The Historic District Development Corporation, the same group that circulated the petition against the World demolition, owns the Atlanta Life building (shown right). “I sat at work in my office at 145 Auburn Avenue looking at that building for ten years,” points out M. Alexis Scott, publisher of the Atlanta Daily World and one of the four family members trying to sell the World building. She’s not pointing fingers at HDDC;  “they don’t have resources, either,” she notes quickly.

Scott and her staff vacated the World building when it was damaged by the 2008 tornado. They tried to figure out how to restore the structure and move back in, but “there was nothing we could afford to do,” she says. The World moved to East Point while Scott looked for ways to renovate the building — “the tornado damage raised environmental issues like asbestos and mildew that our insurance didn’t cover” — before reluctantly concluding she had to sell. “We were hit by the recession and changes in the industry,” says Scott. The granddaughter of World founder W.A. Scott, she also had to sell her family’s paper; it was acquired in March by Real Times Media, which owns historic black papers such as the Chicago Defender.
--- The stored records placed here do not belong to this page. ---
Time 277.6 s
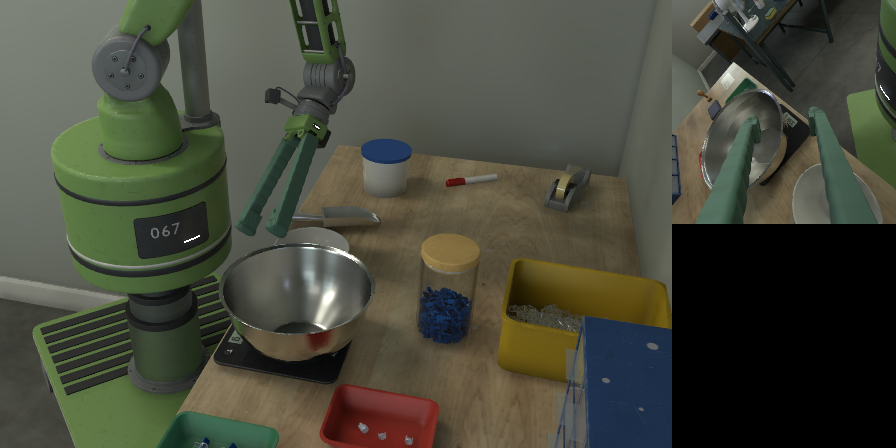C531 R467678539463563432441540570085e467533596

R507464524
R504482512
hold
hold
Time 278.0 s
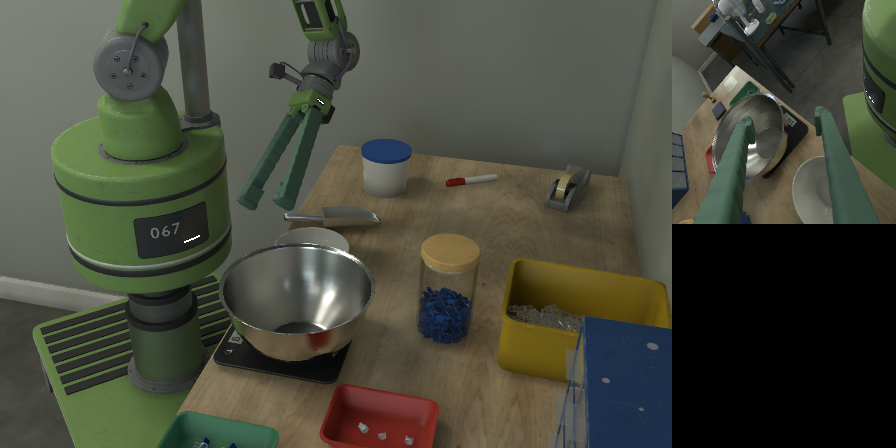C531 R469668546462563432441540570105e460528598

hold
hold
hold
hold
Integral was the second prospective buyer for the World building. The first deal fell through because of lack of financing. The Integral purchase had been contingent on approval for its development plans, so now Scott and three family members who co-own the building are back looking for buyers. When I asked her what her dream scenario would be, she said: “Someone to buy the building, restore it, and let us rent out the bottom half.”
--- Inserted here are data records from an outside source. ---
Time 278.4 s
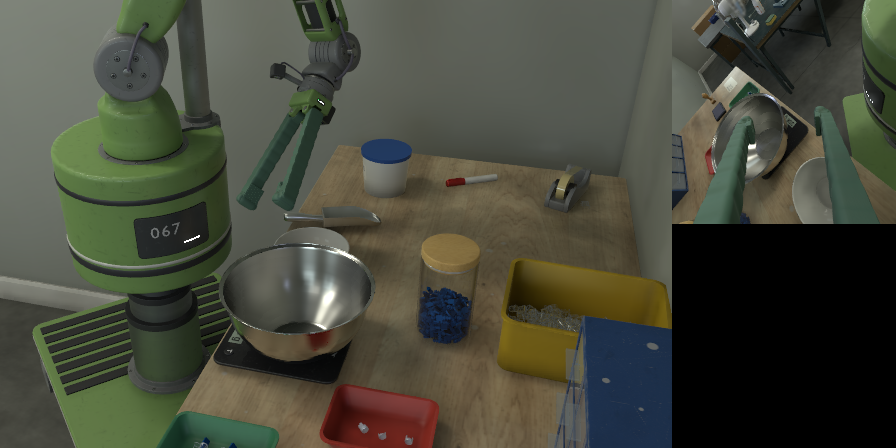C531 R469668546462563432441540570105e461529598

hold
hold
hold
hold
(A detail lost in the drama is that 145 Auburn isn’t even the paper’s original home. When the World was founded, it was at 210 Auburn, a building owned by Big Bethel church that also housed legendary Citizens Trust bank. In 1971, Big Bethel demolished that building to create apartment homes. The World moved up the street, and Citizens Trust moved to Piedmont Avenue, in a building that was since bought by  — wait for it — Georgia State.)

“The Atlanta Daily World Building has served as a flashpoint that raised awareness and brought to everyone’s attention not just this particular building, but the entire street,” says Jesse Clark, executive director of HDDC.
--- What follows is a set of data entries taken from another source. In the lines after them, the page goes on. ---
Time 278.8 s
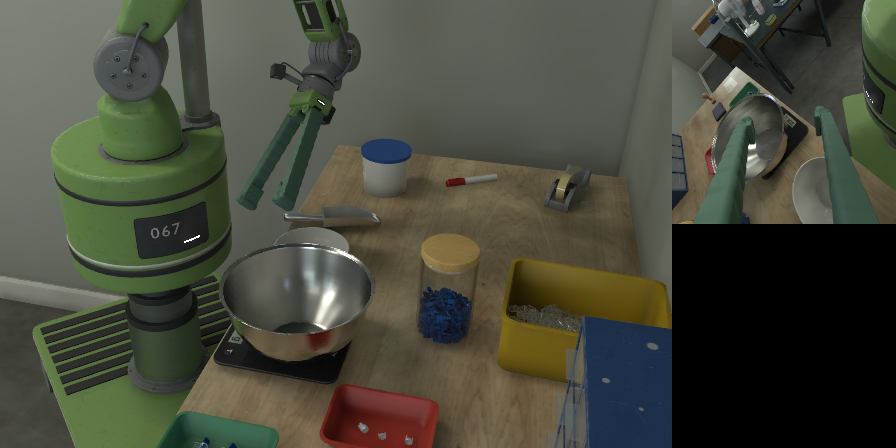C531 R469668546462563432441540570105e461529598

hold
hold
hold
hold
Sweet Auburn was declared a National Historic Landmark site in 1976, but since then, more than a dozen structures have been demolished. HDDC does admirable work to slow that kind of destruction. Its mission is to preserve and redevelop the area in a way that is sensitive to its history — without displacing longtime residents. When asked what his dream scenario would be, Clark said development and preservation that would “leverage the cultural value that brings 600,000 people a year to the district” while “creating jobs and opportunity.”

Last Friday, my husband and I walked up Auburn Avenue, a trek we regularly make from our home on Boulevard to the Sweet Auburn Curb Market. Just a block past the spiffed-up, tourist-packed King Center and Ebenezer Baptist church, you  run into boarded-up buildings and vacant lots. There’s trash everywhere. People sleep under the highway overpass. The few new or renovated buildings seem to be mostly vacant. “John Lewis for Congress” signs cover up some of the empty windows and storefronts.

At 145 Auburn Avenue there’s a historic marker denoting the building’s place in journalism history. Standing in front of that building, I knew what my dream scenario would be. I’d love to see Atlanta do more than sign petitions. I’d love to see a real “Save the World” campaign to raise cash to save that landmark in the way the 1970s “Save the Fox” effort rescued the theater. I’d want to see that “Save the World” effort extended, preserving neighboring structures like Atlanta Life and the rest of Sweet Auburn.

If that happened, we’d be doing more than saving national historic treasures. We’d be preserving the heart of Atlanta. You can’t put a price on that.